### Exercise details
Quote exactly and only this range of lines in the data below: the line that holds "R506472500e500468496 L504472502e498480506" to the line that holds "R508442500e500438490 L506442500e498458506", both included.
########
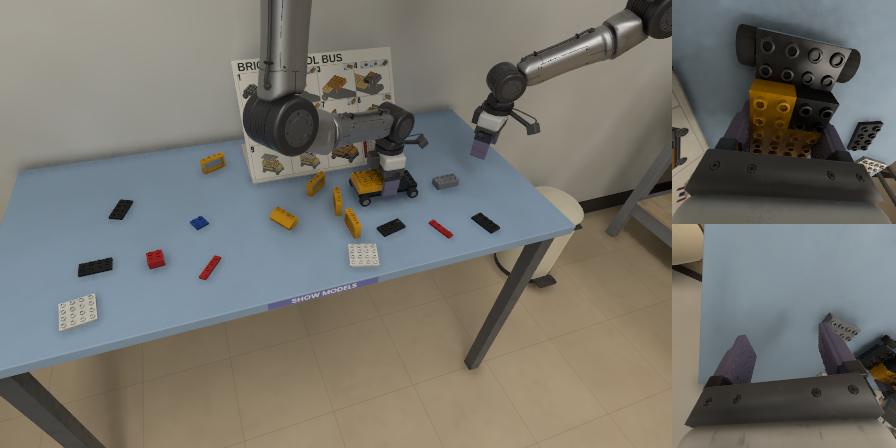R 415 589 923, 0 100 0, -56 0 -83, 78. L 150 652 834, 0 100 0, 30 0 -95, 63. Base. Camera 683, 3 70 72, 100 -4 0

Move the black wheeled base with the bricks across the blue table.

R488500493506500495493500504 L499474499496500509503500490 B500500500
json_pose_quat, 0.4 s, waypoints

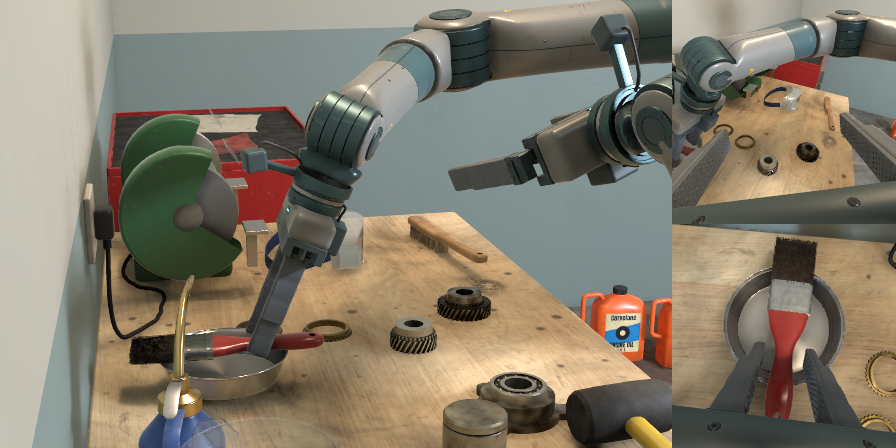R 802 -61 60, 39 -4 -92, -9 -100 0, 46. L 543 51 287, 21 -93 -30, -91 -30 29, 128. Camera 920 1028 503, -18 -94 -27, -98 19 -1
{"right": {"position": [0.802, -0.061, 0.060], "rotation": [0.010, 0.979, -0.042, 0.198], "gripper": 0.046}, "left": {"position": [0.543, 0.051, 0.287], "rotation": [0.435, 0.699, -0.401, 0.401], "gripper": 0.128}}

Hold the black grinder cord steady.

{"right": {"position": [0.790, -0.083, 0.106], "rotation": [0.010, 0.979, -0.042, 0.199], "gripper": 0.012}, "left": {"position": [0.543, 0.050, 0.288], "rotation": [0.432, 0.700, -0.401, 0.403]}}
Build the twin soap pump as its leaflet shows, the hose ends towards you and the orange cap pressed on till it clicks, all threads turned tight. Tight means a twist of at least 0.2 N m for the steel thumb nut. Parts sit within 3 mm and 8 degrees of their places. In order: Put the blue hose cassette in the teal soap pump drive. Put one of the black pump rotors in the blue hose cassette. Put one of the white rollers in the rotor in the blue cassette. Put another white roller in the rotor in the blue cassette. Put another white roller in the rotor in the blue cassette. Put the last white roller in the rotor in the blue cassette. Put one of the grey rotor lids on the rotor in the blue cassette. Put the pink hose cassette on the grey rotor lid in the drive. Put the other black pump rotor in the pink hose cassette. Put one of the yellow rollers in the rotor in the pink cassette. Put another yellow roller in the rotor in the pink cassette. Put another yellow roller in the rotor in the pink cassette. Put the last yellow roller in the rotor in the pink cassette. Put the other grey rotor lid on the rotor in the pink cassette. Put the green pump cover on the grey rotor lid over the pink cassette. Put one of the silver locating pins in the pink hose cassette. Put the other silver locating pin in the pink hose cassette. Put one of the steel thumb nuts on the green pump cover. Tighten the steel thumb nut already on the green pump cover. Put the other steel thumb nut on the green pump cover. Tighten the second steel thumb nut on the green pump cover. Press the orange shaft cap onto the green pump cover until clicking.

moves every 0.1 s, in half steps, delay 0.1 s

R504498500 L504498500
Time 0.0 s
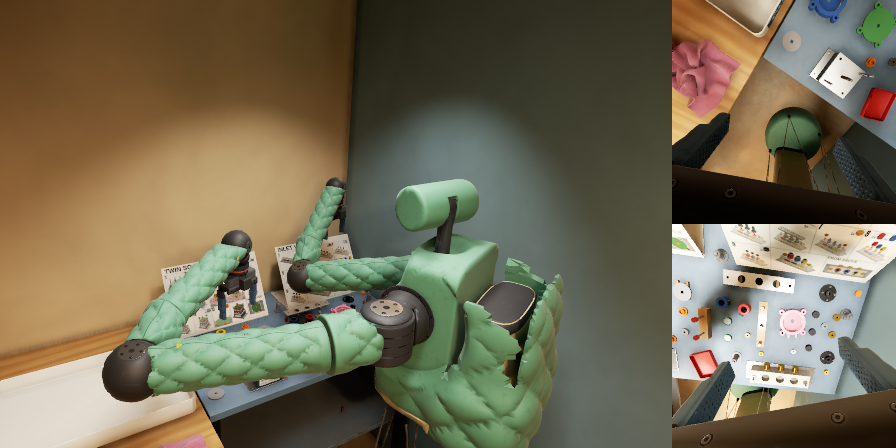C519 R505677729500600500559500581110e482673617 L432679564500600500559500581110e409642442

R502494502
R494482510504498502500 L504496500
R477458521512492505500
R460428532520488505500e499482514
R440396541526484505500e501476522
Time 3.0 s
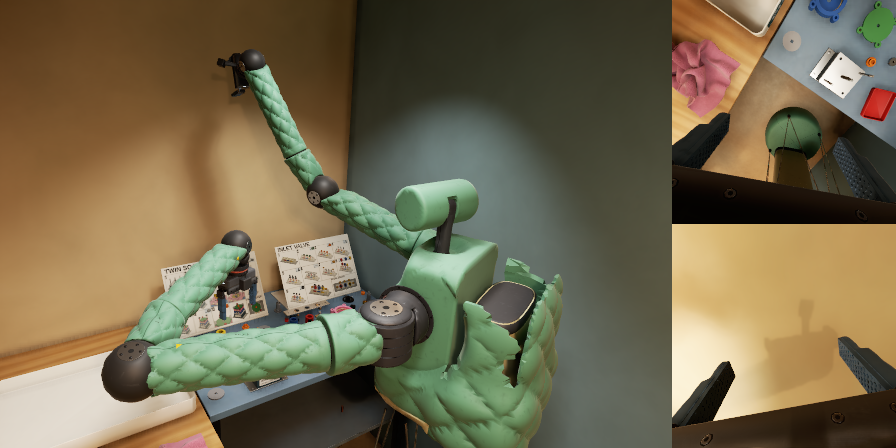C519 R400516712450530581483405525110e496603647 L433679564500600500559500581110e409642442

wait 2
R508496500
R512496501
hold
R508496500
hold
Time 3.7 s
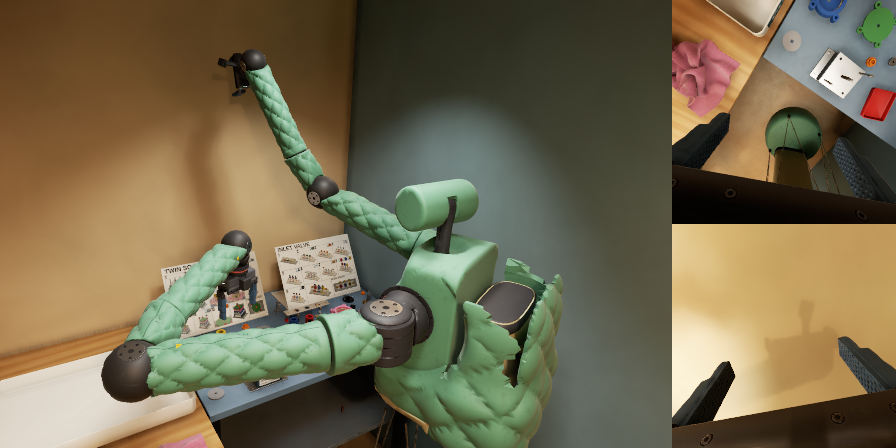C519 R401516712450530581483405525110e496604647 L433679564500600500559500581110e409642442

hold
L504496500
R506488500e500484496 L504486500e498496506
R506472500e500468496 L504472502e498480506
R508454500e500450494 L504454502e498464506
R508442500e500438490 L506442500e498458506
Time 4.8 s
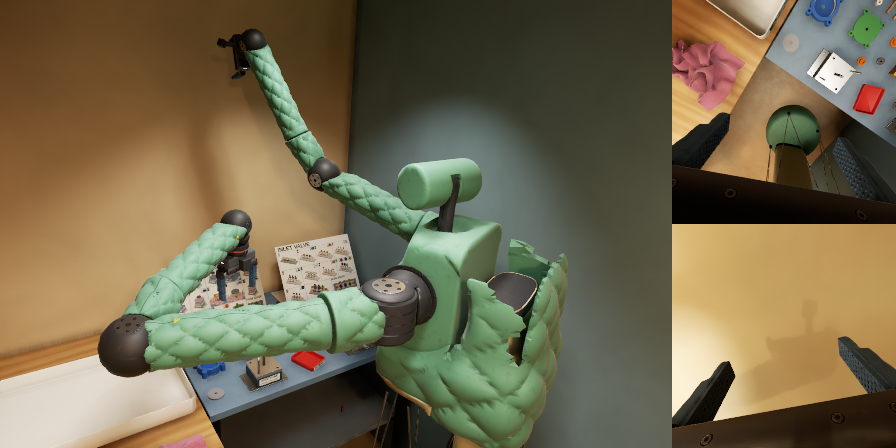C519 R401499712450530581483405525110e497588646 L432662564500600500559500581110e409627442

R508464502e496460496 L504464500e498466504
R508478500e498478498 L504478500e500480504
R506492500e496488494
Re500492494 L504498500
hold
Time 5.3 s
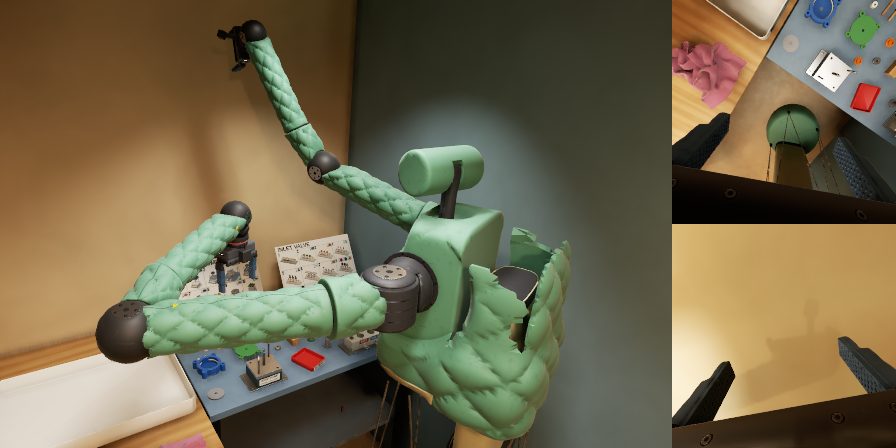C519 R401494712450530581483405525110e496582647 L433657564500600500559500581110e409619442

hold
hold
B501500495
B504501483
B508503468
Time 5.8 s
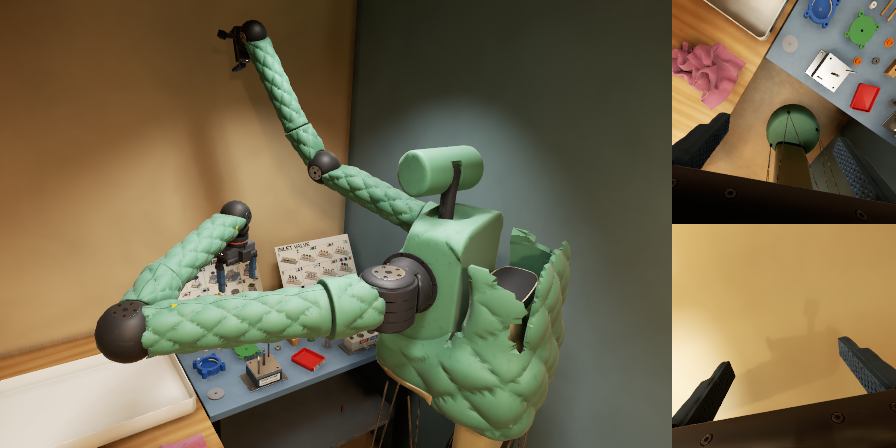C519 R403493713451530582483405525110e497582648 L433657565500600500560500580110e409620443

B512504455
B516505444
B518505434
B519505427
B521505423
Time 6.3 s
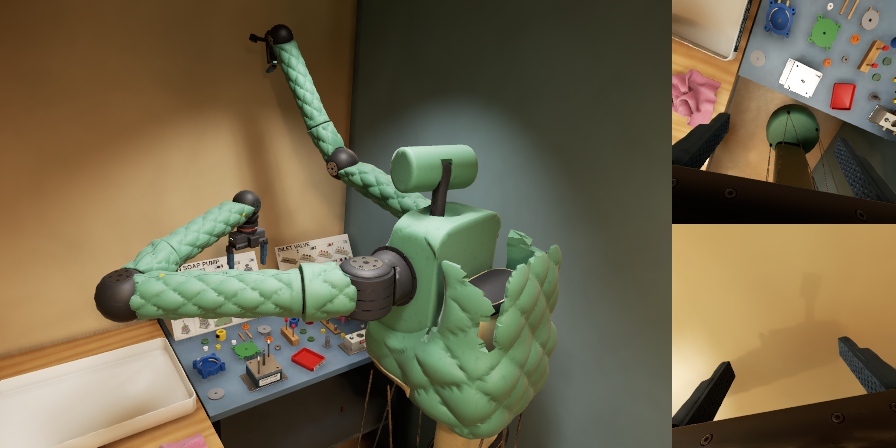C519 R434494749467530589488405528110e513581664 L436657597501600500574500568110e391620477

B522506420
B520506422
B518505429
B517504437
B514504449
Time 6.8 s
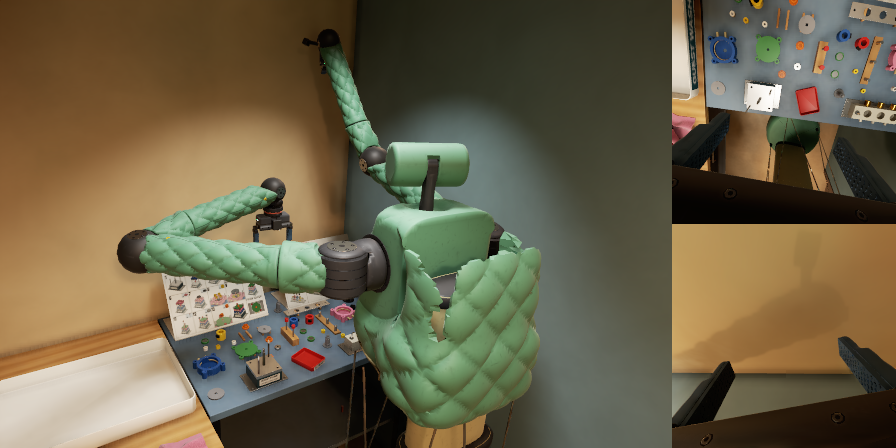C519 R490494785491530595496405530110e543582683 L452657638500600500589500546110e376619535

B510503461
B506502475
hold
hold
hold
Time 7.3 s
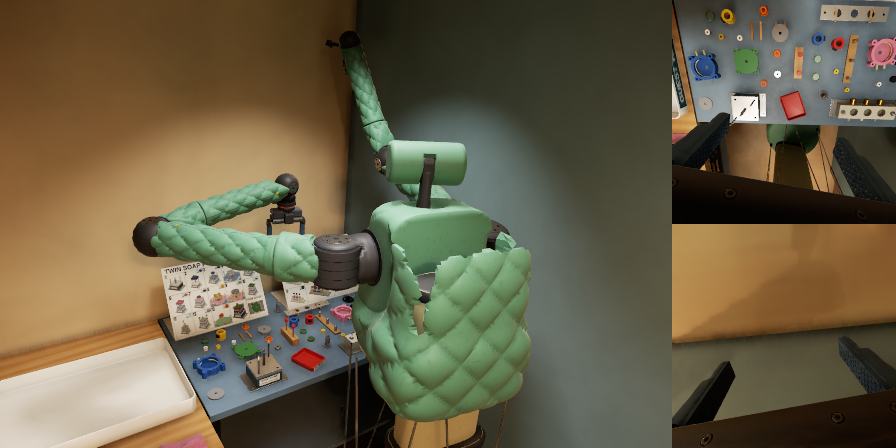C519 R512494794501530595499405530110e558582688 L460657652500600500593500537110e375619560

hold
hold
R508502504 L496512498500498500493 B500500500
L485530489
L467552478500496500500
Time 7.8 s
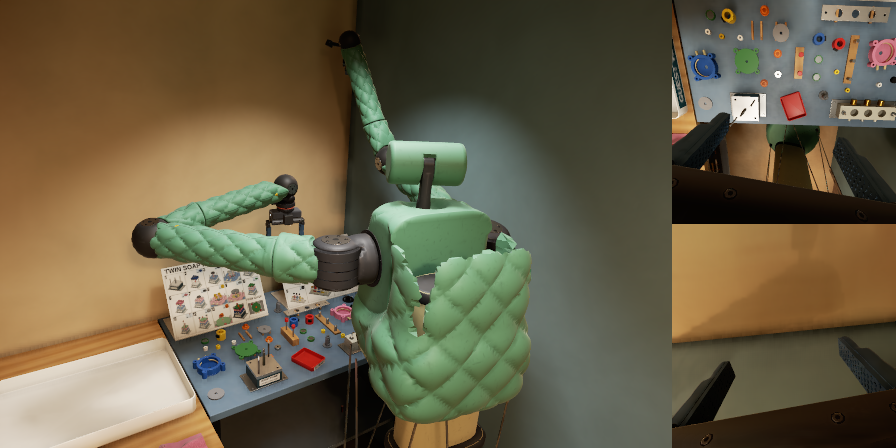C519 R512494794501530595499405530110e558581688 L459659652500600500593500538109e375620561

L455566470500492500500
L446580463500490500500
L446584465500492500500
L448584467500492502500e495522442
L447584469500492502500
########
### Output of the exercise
R506472500e500468496 L504472502e498480506
R508454500e500450494 L504454502e498464506
R508442500e500438490 L506442500e498458506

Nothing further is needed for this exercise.